Johno the Coder

PHP Developer & Solutions Architect

Tag: object orientated programming

Handling large data with cron jobs and queue workers

One problem a lot of developers seem to come into, from reading their code, is when they try to handle large sets of data with background scripts. There are a few common mistakes that I have seen from inheriting the code of my predecessors, and I thought I would offer some solutions to the problems that can come about.

I will cover off these issues as problems and solutions, and I’m going to use Laravel solutions, but conceptually it doesn’t really matter what framework you’re working in.

Problem #1 – The script takes too long (or many hours) to run!

This is quite a common one, particularly when inheriting code from days gone by, when the business and database were small. Then things grew, and suddenly that script which took ten minutes to run, takes many hours.

When I have to tackle these kinds of issues, assuming I understand the script and what it is doing there are a couple of ways to solve the issue;

Firstly, if your script is doing many different things, split it out into multiple scripts, which run at their appropriate times, which do a single job each. However, this probably isn’t the ideal.

Usually a script that is doing some daily processing looks something like this (in Laravel, but it’s not really relevant), this is awful example we’re calculating some cumulative business values for the customer.

This is not an actual feature, or actual code, I’ve written it as a deliberately simple example. Honestly I’ve not even tried to run this code, it’s just an example

$customers = Customer::all();
foreach($customers as $customer){
    $orderTotal = Order::where('customer_id', '=', $customer->id)->sum('subtotal);
    $thisMonthOrders = Order::where('customer_id','=',$customer->id)->where('created_at','>=',now()->subMonths(1)->format('Y-m-d'))->sum('subtotal');
    $customer->total_spend = $orderTotal;
    $customer->total_spend_this_month = $thisMonthOrders;
    $customer->save();
}

In this example we’re getting the total value of the orders this customer has made in their lifetime and the last month, and then saving it against the customer record. Presumably for easy/fast search and filtering or something.

This is fine until you start hitting many thousands or hundreds of thousands of sales and/or customers, then the script is going to take a very long time to run.

Firstly, we can optimise the script, to only fetch the orders in the last month and therefore only calculate totals for the affected customers, that would have a huge impact. Buut that’s not the point that I am trying to make here. (Though it would be relevant).

It would be much more efficient in terms of execution speed to do something like the following, though it does assume you have a Queue Worker or Laravel Horizon running (or some kind of mechanism to handle jobs on a queue)

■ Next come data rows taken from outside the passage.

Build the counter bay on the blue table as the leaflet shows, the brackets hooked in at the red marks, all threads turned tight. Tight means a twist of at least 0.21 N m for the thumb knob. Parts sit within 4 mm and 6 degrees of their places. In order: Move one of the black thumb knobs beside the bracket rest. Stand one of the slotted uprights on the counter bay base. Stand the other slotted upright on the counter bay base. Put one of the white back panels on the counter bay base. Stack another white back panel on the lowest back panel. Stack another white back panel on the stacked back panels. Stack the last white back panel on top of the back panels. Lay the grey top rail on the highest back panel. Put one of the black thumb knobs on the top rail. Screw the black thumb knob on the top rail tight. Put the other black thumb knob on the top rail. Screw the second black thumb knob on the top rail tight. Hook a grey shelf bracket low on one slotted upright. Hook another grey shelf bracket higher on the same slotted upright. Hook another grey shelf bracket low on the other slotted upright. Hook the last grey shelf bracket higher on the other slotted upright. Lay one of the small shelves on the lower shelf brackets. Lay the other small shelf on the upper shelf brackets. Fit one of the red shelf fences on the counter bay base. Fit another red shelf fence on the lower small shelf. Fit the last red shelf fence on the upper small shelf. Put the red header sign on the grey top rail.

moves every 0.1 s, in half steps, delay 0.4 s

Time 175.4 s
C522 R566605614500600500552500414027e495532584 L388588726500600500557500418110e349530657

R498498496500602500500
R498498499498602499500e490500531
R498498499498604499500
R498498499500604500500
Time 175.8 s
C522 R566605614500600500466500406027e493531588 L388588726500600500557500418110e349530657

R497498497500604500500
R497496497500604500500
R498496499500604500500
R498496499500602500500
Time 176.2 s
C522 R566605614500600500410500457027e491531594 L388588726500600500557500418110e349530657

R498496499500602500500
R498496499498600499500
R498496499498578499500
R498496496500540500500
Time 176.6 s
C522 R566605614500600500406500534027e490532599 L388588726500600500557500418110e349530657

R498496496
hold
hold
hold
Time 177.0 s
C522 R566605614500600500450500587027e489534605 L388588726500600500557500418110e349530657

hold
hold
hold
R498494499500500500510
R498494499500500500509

foreach(Customer::all() as $customer){
    CalculateTotals::dispatch($customer);
}

// app/Jobs/CalculateTotals

class CalculateTotals implements ShouldQueue{
    use Dispatchable, InteractsWithQueue, Queueable, SerializesModels;
    protected $contact;
    public function __construct(Contact $contact)
    {
        $this->contact = $contact;
    }
    public function handle()
    {
        $this-contact->total_spend = Order::where('customer_id', '=', $customer->id)->sum('subtotal);
        $this-contact->total_spend_this_month = Order::where('customer_id','=',$customer->id)->where('created_at','>=',now()->subMonths(1)->format('Y-m-d'))->sum('subtotal');
        $this->contact->save();
    }
}

What we have actually done here, to speed up the execution time, is use the cron job to calculate what we should be handling/processing, but then passing off the work through to the job queues to handle. This means that you can have however many queue workers you have doing the processing and time consuming parts of the job. The cron will only be running for as long as it takes to find the relevant jobs to execute, and dispatch them via Redis or whatever queueing mechanism you’re using.

If you have 10,000 contacts to process, and it takes 2 seconds to process a contact, it would take 20,000 seconds to run the script.

If you run 20 queue workers, all all things are equal, the work from your script is now divided by 20 workers, or each worker would now have to deal with 500 jobs. 500 jobs multiplied by 2 seconds per job is 1,000 seconds to run (instead of 20,000).

NB: Personally, I would calculate these numbers on the fly, if they needed saving in the database I would calculate them on a listener to an event for when the orders were added, so they’re always live-ish, naturally I would not be using an ::all() as the basis to start any kind of processing in a large environment.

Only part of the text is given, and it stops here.